Pasar de la Exclusión a la Inclusión

Hay dos aspectos en los que resulta importante establecer políticas de Inclusión: La distribución social de los recursos existentes, y la producción de mayor y mejor cantidad y calidad de recursos. El aumento de la presión tributaria permitiría aumentar la parte del estado en la Renta Nacional y redirigirla en función de reducir la exclusión social. Presupone una situación de crecimiento económico sostenido que no se base solamente en el precio de determinados commodities. Presupone también el criterio de equidad, lo que implica que la focalización debe ser más eficaz para atender a las poblaciones más vulnerables e incorporarlas a la economía.
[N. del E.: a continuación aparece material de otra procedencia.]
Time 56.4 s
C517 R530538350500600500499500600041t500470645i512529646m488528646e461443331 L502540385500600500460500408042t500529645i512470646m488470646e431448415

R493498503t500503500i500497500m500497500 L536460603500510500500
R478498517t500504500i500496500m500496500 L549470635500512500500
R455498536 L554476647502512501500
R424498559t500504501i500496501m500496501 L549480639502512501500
Presupone sobre todo una inyección de fondos hacia la sociedad en su conjunto que debería dinamizar la inversión pública y privada, y el fortalecimiento de la economía nacional de mercado, sobre una creciente demanda de bienes y servicios en el interior, de la mano con una inserción más diversificada, amplia, profunda y generadora de capitalización en los mercados internacionales.
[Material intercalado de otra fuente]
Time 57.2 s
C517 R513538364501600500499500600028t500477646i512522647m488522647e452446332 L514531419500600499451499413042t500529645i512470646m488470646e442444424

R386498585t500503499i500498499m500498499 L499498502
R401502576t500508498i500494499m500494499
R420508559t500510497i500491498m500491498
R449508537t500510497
La idea de la Inclusión Social parecería ser, por lo tanto, eliminar las tradicionales distorsiones en la concurrencia de las gentes a los beneficios del mercado, aumentando la productividad del factor trabajo en base al aumento de los estándares de calidad de la Educación, la Cultura, la Ciencia y la Tecnología, para así aprovechar con eficiencia las ventajas comparativas diferenciales que nuestro país posee. No parece imposible de lograr, si se tiene una ruta específica, los medios y el equilibrio político suficiente para poder tratar con los actores políticos, tanto los desplazados como los emergentes.

Segundo Colofón

Da la impresión que es posible lograr mayores niveles de Inclusión Social. No queremos caer en un optimismo desaforado. Por otra parte, parece que la población presenta más bien una tendencia a un optimismo moderado y una cierta confianza en lo que la labor gubernamental pueda hacer. Qué tan funcional sea un modelo de desarrollo que no se centre tanto en la dualidad pobreza / riqueza, sino en la de exclusión / inclusión está por verse. Si bien no todo es plata, mucho es plata. Veremos.